Investors have spoken: There is a world outside of traditional indexing, and they want in.

“Smart beta” or factor indices bridge the gap between active and passive management by allowing investors to tilt toward specific investment attributes – for example, low volatility or high dividend yield.  These indices use factors in a rules-based, transparent manner to determine index composition and/or weighting. Smart beta products give passive investors access to factor exposures that were once only available through active management.

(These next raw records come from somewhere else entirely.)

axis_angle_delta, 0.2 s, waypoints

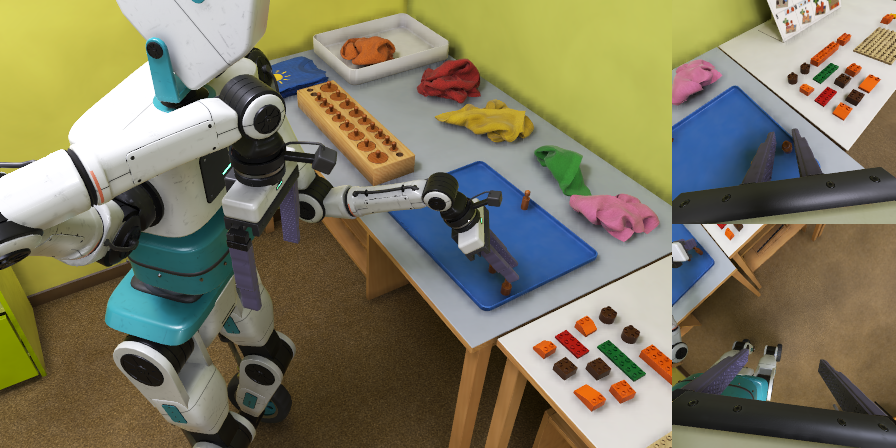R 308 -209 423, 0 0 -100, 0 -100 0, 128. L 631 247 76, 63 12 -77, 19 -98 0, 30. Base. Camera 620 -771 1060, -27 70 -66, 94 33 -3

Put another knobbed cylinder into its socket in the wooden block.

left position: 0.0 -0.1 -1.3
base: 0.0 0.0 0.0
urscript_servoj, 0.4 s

Smart beta has flourished, attracting more assets than ever before. According to our 2014 Survey of Indexed Assets, AUM in products linked to S&P DJI smart beta indices grew 55% in 2014.  As the demand for factor indices has increased, so too has their availability. We’ve created indices to provide a wide variety of exposures, while still maintaining the advantages of passive management.  The growth of ETFs as a delivery vehicle has complemented the growth of factor indices, enabling investors to seek new opportunities.

That said, demand for smart beta has not been cannibalistic; passive investment in traditional exposures has also increased. AUM growth in products indexed to the S&P 500 outpaced the growth of the index, indicating positive net flows into traditional cap-weighted investments. The demand for first-generation indexed investments has not decreased in the wake of new “smart” offerings.

Much research (including our SPIVA reports) confirms that most active managers underperform most of the time. The probability that an active manager beat his benchmark is low, and the probability that he did it consistently is even lower. Positive inflows into passive vehicles indicate that investors have heeded these data, and that the smarter investor prefers better odds.